1
votes

I'm trying to perform a search on top of a dictionary using the Search method from RavenDB 4. Strangely, if the search term is the word in or it I get random results back. I'm absolutely sure that none of the records contains those words. It also happens when executing the equivalent lucene query on the studio. It works as expected when I enter a valid search term like the employee's name, number, etc.
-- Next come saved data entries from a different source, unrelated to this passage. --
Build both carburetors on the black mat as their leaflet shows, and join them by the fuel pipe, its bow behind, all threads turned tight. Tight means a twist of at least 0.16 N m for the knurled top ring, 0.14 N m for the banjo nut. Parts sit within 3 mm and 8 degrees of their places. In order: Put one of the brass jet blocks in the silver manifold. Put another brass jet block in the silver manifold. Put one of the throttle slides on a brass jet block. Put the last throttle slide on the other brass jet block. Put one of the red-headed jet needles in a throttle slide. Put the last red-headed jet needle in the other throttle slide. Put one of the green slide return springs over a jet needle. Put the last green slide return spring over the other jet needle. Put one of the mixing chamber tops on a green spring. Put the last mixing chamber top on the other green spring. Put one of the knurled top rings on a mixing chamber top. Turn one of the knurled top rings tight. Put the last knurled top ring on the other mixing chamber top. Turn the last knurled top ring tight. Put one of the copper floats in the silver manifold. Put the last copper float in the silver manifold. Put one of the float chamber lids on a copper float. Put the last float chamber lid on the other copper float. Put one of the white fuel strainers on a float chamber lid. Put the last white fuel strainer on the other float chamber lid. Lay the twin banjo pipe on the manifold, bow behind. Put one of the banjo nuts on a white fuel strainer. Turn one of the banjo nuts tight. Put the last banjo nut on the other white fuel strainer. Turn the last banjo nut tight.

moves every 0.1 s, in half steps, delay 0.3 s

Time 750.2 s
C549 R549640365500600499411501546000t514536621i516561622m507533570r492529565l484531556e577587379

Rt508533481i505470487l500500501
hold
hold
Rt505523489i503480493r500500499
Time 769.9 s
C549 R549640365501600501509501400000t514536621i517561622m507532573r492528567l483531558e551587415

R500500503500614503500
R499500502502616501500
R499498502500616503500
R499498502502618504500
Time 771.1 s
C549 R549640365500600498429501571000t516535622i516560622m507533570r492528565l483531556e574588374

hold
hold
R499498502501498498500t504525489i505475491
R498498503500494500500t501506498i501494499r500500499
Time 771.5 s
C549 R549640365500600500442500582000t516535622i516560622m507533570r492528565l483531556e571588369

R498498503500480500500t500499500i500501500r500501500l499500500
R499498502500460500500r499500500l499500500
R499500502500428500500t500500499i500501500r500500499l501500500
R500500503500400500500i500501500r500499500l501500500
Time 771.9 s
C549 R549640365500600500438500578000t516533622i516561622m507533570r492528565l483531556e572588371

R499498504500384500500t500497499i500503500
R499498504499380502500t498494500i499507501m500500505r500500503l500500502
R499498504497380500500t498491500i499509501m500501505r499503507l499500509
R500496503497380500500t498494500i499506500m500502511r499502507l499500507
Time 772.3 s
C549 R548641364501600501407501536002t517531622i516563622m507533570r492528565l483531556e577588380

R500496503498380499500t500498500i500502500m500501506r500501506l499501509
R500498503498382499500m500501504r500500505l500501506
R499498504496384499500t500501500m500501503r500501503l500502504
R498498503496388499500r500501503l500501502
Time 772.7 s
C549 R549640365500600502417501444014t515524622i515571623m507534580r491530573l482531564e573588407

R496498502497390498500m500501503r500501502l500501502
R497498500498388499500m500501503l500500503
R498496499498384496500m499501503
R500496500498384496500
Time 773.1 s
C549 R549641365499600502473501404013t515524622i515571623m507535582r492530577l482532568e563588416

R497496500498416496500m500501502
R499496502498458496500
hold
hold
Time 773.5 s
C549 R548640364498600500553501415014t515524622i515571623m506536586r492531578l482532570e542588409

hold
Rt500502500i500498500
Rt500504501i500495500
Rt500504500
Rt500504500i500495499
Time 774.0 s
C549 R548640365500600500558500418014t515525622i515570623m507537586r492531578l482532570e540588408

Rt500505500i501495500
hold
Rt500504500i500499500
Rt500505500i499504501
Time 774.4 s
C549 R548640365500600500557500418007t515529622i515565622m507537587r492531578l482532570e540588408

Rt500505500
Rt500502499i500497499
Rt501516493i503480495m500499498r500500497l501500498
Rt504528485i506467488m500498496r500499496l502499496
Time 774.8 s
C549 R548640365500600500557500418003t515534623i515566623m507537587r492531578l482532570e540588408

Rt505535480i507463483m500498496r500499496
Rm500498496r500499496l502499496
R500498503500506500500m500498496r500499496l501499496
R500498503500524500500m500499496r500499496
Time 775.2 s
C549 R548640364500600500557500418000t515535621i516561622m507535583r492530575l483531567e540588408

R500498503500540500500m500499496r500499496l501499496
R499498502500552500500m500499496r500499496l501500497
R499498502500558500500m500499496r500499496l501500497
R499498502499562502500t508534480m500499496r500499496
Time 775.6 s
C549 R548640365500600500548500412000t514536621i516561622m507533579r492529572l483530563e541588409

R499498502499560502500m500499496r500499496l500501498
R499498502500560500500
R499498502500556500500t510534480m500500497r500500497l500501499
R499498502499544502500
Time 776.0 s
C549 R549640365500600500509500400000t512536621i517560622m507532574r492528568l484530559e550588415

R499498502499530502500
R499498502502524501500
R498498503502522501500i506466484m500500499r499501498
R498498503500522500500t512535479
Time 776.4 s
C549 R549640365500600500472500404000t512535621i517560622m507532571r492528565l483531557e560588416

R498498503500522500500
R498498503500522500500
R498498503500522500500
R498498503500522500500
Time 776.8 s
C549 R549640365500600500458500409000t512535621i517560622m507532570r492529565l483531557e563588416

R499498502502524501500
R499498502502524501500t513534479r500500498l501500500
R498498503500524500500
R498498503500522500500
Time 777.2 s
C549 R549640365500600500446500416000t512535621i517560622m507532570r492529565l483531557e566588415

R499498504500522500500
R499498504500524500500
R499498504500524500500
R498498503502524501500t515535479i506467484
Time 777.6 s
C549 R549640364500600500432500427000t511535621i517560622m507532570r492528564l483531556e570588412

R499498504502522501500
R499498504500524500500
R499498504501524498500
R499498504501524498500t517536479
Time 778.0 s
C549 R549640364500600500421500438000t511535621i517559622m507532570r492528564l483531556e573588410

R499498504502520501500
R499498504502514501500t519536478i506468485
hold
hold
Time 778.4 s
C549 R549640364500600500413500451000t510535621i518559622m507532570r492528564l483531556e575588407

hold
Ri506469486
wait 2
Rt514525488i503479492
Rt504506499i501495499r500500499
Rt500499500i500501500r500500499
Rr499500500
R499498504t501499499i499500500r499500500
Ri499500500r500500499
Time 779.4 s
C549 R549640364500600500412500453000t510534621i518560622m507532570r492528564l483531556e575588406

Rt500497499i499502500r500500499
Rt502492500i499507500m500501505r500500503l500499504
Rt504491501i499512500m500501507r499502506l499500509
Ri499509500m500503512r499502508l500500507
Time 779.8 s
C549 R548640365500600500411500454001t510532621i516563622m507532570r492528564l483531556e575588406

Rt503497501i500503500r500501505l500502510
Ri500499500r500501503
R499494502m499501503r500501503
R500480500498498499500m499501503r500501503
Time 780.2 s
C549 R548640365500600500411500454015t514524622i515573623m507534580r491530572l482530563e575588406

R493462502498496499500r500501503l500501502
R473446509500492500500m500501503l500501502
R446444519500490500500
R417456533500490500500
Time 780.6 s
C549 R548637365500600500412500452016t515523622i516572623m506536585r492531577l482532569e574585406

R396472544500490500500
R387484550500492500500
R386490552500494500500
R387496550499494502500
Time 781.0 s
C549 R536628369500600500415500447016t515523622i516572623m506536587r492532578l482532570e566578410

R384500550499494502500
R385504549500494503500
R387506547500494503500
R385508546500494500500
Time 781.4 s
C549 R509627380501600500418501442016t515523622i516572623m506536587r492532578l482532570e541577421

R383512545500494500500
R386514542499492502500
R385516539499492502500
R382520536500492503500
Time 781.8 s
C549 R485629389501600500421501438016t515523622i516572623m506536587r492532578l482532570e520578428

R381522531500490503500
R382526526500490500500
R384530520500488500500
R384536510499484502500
I've managed to create this simple scenario based on the real one.

Here's the index:

public class Search : AbstractIndexCreationTask<Employee, Page>
{
    public Search()
    {
        Map = employees => from employee in employees
                           select new
                           {
                               Id = employee.Id,
                               Details = employee.Details
                           };

        Reduce = results => from result in results
                            group result by new
                            {
                                result.Id,
                                result.Details
                            }
                            into g
                            select new
                            {
                                g.Key.Id,
                                g.Key.Details
                            };

        Index("Details", FieldIndexing.Search);
    }
}

Employee class:

public class Employee 
{
    public string Id { get; set; }
    public Dictionary<string, object> Details { get; set; }
}

Adding employees:

details = new Dictionary<string, object>();
details.Add("EmployeeNo", 25);
details.Add("FirstNames", "Yuri");
details.Add("Surname", "Cardoso");
details.Add("PositionCode", "XYZ");
details.Add("PositionTitle", "Developer");

employee = new Employee
{
    Details = details
};

session.Store(employee);
session.SaveChanges();

Search method:

var searchTerm = "in";

var result = session
    .Query<Page, Search>()
    .Search(i => i.Details, $"EmployeeNo:({searchTerm})")
    .Search(i => i.Details, $"FirstNames:({searchTerm})", options: SearchOptions.Or)
    .Search(i => i.Details, $"Surname:({searchTerm})", options: SearchOptions.Or)
    .Search(i => i.Details, $"PositionCode:({searchTerm})", options: SearchOptions.Or)
    .Search(i => i.Details, $"PositionTitle:({searchTerm})", options: SearchOptions.Or)
    .ToList();

Lucene query outputed:

from index 'Search' where search(Details, "EmployeeNo:(it)") 
or search(Details, "FirstNames:(it)") 
or search(Details, "Surname:(it)") 
or search(Details, "PositionCode:(it)") 
or search(Details, "PositionTitle:(it)")

Any idea why random results are returned when those specific words are enterered?

2

2 Answers

1
votes

The issue is stop words. Certain terms are so common, that they are meaningless for searching using full text search. is, it, they, are, etc. They are erased by the query analyzer. See the discussion here: https://ravendb.net/docs/article-page/4.2/Csharp/indexes/using-analyzers

You can use a whitespace analyzer, instead of the Standard Analyzer, since the former doesn't eliminate stop words.

0
votes

After getting help from the RavenDB group guys, we've managed to find a solution for my scenario.

Employee:

public class Employee
{
    public string Id { get; set; }
    public string DepartmentId { get; set; }
    public Dictionary<string, object> Details { get; set; }
}

Department:

public class Department
{
    public string Id { get; set; }
    public string Name { get; set; }
}

Page:

public class Page
{
    public string Id { get; set; }
    public string Department { get; set; }
    public Dictionary<string, object> Details { get; set; }
}

Index (with dynamic fields):

public class Search : AbstractIndexCreationTask<Employee, Page>
{
    public Search()
    {
        Map = employees => from employee in employees
                           let dept = LoadDocument<Department>(employee.DepartmentId)
                           select new
                           {
                               employee.Id,
                               Department = dept.Name,
                               _ = employee.Details.Select(x => CreateField(x.Key, x.Value))
                           };

        Store(x => x.Department, FieldStorage.Yes);
        Index(Constants.Documents.Indexing.Fields.AllFields, FieldIndexing.Search);
    }
}

Query:

using (var session = DocumentStoreHolder.Store.OpenAsyncSession())
{
    var searchTearm = "*yu* *dev*";

    var result = await session
        .Advanced
        .AsyncDocumentQuery<Page, Search>()
        .Search("Department", searchTearm)
        .Search("EmployeeNo", searchTearm)
        .Search("FirstNames", searchTearm)
        .Search("Surname", searchTearm)  
        .Search("PositionCode", searchTearm)
        .Search("PositionTitle", searchTearm)
        .SelectFields<Page>()
        .ToListAsync();
}

Everything seems to be working fine this way, no more random results. Big thanks to Ayende and Egor.